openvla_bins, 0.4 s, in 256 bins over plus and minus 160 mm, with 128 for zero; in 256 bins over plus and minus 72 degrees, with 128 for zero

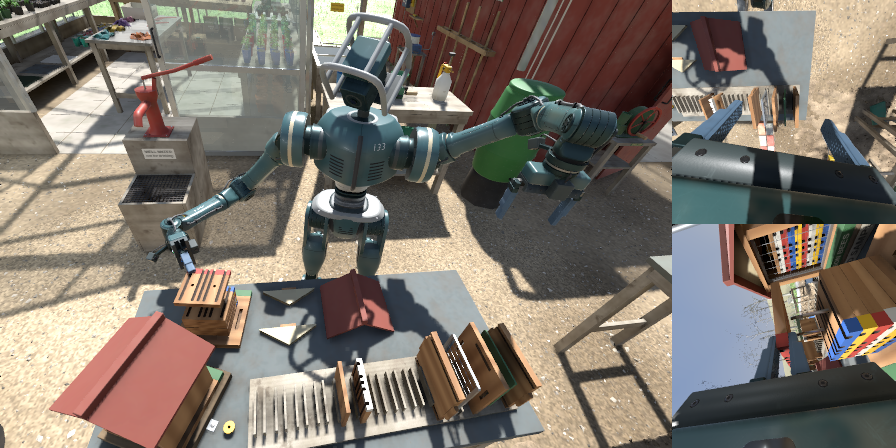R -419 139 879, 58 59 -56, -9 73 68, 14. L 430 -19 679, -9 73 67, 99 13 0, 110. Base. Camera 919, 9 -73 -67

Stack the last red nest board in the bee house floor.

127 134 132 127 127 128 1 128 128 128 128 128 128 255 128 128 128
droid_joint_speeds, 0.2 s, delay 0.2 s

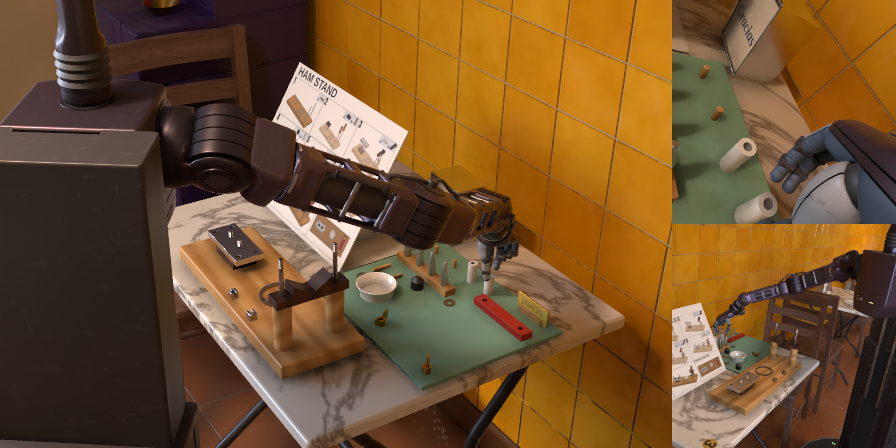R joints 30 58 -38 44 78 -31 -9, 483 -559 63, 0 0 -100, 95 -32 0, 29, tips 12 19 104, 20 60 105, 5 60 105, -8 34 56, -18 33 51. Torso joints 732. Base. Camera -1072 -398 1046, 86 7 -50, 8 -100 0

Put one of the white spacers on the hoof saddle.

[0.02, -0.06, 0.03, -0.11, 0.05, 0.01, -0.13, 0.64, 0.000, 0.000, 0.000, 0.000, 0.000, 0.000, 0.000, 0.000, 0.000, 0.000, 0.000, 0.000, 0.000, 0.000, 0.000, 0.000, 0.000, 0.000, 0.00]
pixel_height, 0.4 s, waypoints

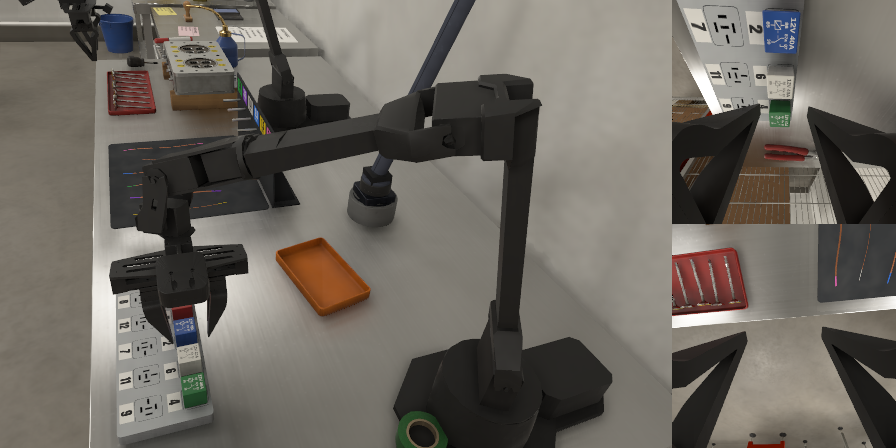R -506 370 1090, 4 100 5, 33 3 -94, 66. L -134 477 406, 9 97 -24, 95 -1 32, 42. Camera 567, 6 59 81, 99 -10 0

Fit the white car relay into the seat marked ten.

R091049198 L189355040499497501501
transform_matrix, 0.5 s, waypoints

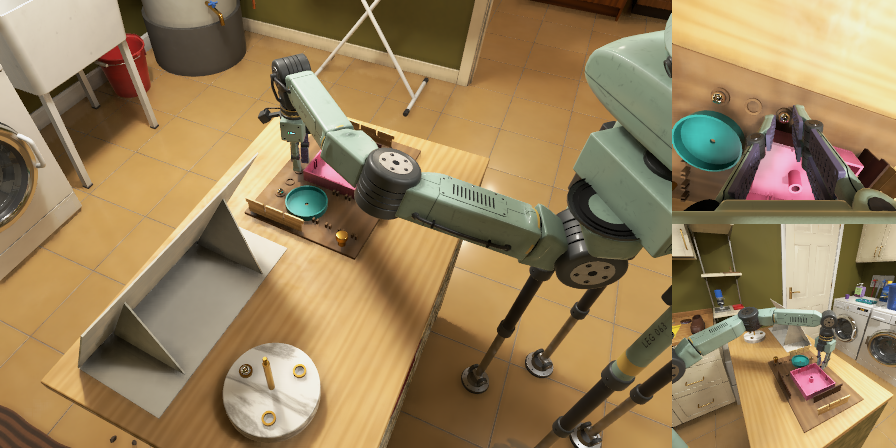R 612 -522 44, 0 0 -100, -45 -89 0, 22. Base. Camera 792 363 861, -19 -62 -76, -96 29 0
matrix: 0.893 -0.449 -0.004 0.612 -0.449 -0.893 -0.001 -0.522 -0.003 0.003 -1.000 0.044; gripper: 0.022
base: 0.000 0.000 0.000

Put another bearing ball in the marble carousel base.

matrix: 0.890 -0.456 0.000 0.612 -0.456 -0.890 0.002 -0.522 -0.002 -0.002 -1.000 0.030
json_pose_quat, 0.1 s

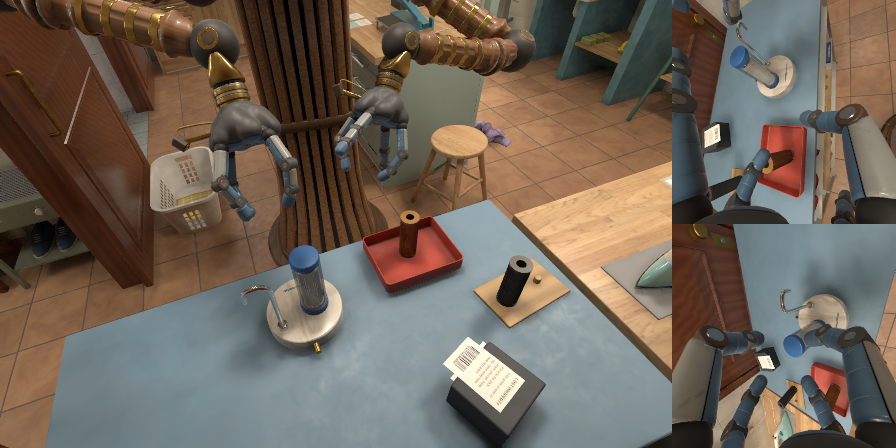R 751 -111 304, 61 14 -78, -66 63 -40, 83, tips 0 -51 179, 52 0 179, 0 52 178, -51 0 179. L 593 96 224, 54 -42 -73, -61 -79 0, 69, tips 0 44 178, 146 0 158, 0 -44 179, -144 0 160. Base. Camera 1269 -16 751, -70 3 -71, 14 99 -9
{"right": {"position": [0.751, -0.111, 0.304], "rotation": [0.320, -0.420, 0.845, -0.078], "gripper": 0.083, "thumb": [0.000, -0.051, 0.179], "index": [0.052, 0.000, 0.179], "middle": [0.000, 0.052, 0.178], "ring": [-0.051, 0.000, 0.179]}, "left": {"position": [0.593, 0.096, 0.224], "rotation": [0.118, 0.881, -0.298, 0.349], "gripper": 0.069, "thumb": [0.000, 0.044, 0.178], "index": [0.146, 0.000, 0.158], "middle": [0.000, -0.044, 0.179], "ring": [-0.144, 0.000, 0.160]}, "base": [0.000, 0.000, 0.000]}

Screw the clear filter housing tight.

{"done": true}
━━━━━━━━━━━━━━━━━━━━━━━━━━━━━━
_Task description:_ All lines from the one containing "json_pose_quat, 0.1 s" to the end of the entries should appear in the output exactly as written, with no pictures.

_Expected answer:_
json_pose_quat, 0.1 s

R 751 -111 304, 61 14 -78, -66 63 -40, 83, tips 0 -51 179, 52 0 179, 0 52 178, -51 0 179. L 593 96 224, 54 -42 -73, -61 -79 0, 69, tips 0 44 178, 146 0 158, 0 -44 179, -144 0 160. Base. Camera 1269 -16 751, -70 3 -71, 14 99 -9
{"right": {"position": [0.751, -0.111, 0.304], "rotation": [0.320, -0.420, 0.845, -0.078], "gripper": 0.083, "thumb": [0.000, -0.051, 0.179], "index": [0.052, 0.000, 0.179], "middle": [0.000, 0.052, 0.178], "ring": [-0.051, 0.000, 0.179]}, "left": {"position": [0.593, 0.096, 0.224], "rotation": [0.118, 0.881, -0.298, 0.349], "gripper": 0.069, "thumb": [0.000, 0.044, 0.178], "index": [0.146, 0.000, 0.158], "middle": [0.000, -0.044, 0.179], "ring": [-0.144, 0.000, 0.160]}, "base": [0.000, 0.000, 0.000]}

Screw the clear filter housing tight.

{"done": true}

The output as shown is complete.